Mi congratulo con Gene Rain per avermi permesso di interpretare un titolo ispirato a Gears of War su PlayStation, ma la realtà è che il gioco non merita il tempo o l’energia per abbracciarlo. Non riesce a fornire una storia comprensibile. Non sono un appassionato di etica per i giochi, ma per me è stato difficile comprendere molte ragioni dei miei obiettivi per tutto il titolo. Avere la maggior parte dei risultati in flashback è stato un po ‘utile nel quadro generale, ma un gioco dovrebbe risucchiarti con i personaggi, il loro sviluppo personale e i punti climatici durante le loro avventure.

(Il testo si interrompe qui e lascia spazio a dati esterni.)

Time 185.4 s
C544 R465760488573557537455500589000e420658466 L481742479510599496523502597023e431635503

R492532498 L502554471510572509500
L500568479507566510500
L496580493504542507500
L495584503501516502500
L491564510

La verità è che Gene Rain non è stata in grado di soddisfare nessuno di questi, e questo è solo peggiorato dalla scarsa dizione vocale e da un mondo con trame parzialmente complete e poco o nessun patrimonio per costruire l’immersione. I giocatori stanno meglio spendendo il loro tempo in Warframe o Mass Effect: Andromeda.